The reality is that such dreams do not come true for the vast majority of boxers. But in Phelan’s case, it scarcely seems unattainable.

Her underage amateur background is a major headstart. Her ability is indisputable. And, crucially, for the first time ever, more than a handful of female prizefighters are actually making a living out of the sport; Katie Taylor has inadvertently seen to that, her impact on the pro game rewarded handsomely by promoter Eddie Hearn who, surely to his chagrin, has managed to catalyse a sort of inflation in female fight purses across the board.

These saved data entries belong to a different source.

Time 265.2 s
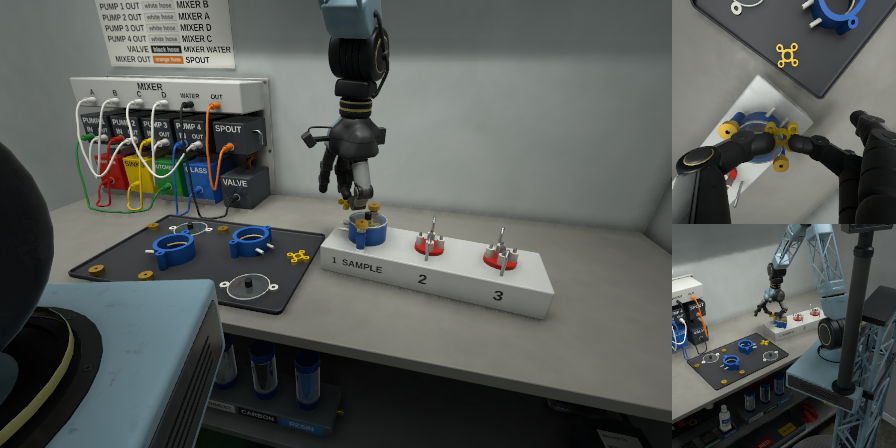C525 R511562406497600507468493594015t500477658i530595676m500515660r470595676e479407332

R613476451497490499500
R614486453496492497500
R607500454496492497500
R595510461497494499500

To quote a tweet sent on Tuesday by up-and-coming British star Terri Harper, 23, who won a world title on Hearn’s Matchroom card over the weekend: “A year ago I was picking up extra shifts in the chip shop, peeling potatoes at 6am to make a bit of extra cash. Now I’m sunning myself in Gran Canaria, took my mum, sisters and partner away. Never thought I’d be in this position.”

Grand for some.

But while a few grand would certainly be nice, for Phelan, the journey ahead is about more than money, too.

It’s about finding her way.

It’s about blazing a trail for other youngsters who may wish to one day take a shot at something despite being told that they can’t, or that they shouldn’t.

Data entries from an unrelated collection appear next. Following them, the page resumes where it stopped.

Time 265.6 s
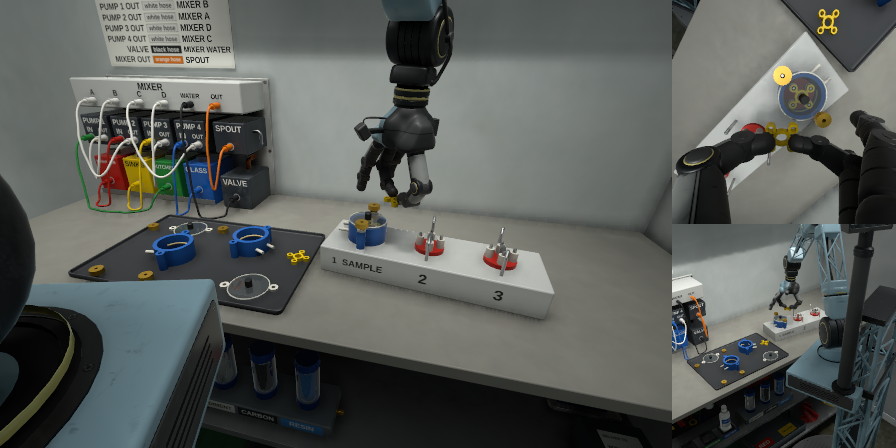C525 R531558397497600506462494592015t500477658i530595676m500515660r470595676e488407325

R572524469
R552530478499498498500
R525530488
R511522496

And it’s about sticking it to anyone who has ever told her the same.

phelan9 Phelan emerges for a ringwalk.

“Beyond becoming a world champion someday, I just want to come out first and foremost with a clean bill of health. Like, you see boxers leave the sport and they’re practically brain-dead — they can’t string a sentence together.

“I probably can’t do that myself as it is!” she laughs.

“I’d like to have a nice bit of money as well. I know that might sound like a stupid thing to say and I know how difficult that’s going to be, but you don’t want to be poor every day, either. I’d like to be able to help my parents out, and my coach and stuff.

“But the main thing is I really want to inspire other kids, especially girls, and show that no matter who you are or where you came from, or what people say to you, you can do anything you put your mind to.

And I just want to prove to those people that no matter what they said, it couldn’t keep me down. It didn’t stop me.

“…And that I’d knock them out now if I saw them!”